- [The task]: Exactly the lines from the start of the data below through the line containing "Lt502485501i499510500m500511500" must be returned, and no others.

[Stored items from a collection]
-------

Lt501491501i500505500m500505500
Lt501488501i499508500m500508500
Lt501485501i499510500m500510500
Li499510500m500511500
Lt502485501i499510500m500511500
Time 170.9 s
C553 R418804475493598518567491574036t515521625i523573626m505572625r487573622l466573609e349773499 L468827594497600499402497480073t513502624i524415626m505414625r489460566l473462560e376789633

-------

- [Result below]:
Lt501491501i500505500m500505500
Lt501488501i499508500m500508500
Lt501485501i499510500m500510500
Li499510500m500511500
Lt502485501i499510500m500511500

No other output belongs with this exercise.